Sono nate addirittura campagne sull'argomento, come #laparolaconlaF(fascismo), per sottolineare come sia raro che azioni violente, affermazioni gravissime, fatti di cronaca pericolosi siano descritti come fascisti: di solito sono detti ad opera di “militanti di estrema destra”. Sembra davvero faticoso trovare un “fascista” oggi.

Paiono invece molto più presenti in altri contesti: sono ad esempio tra i contestatori delle piazze concesse a Forza Nuova e Lega Nord piene di uomini col braccio teso davanti al sacrario dei partigiani - fascista chi riteneva questo un fatto vergognoso, e non chi faceva di tutto per ricordare il ventennio; sono tra chi è contrario allo sdoganamento del fascismo attraverso presunti momenti culturali - la libertà di pensiero diviene un dogma che non accetta altra opinione, fascista chi non è d'accordo; e sono infine tra i dirigenti dell'ANPI di Imola, che a quanto pare credono che la soluzione affinché si denunci a dovere il neofascismo in Italia sia menare un giornalista.
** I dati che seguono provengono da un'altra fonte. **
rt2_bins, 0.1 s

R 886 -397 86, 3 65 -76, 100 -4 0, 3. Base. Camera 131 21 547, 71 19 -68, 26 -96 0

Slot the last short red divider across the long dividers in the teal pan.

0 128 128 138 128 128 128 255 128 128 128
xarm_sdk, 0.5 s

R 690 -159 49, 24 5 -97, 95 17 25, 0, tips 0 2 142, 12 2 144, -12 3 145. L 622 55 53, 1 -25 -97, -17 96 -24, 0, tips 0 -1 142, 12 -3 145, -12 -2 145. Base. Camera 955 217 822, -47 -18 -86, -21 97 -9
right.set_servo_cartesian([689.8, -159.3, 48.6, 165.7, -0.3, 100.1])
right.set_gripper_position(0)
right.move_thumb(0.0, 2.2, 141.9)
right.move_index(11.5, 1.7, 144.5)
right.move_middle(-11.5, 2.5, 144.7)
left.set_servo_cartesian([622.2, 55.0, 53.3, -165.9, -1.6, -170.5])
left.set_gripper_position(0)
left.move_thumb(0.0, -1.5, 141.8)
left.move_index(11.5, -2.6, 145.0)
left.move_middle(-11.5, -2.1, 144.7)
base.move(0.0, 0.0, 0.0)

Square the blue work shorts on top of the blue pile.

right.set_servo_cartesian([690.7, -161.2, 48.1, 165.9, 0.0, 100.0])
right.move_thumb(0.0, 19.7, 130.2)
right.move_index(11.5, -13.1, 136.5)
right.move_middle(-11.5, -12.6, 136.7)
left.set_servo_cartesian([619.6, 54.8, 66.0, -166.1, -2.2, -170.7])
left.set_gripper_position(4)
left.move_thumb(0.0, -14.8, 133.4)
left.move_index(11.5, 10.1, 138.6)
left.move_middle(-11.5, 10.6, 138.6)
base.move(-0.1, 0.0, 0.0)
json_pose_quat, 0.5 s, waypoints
È il cosiddetto “fascismo degli antifascisti”.

Ecco, io credo che ci troviamo di fronte ad un cortocircuito. E sono assolutamente convinta che ne potremo uscire solo grazie alla collaborazione intelligente di una certa parte della politica, quella sinceramente antifascista, in tutte le sue anime, adottando per certe priorità uno sguardo più lungo della competizione partitica.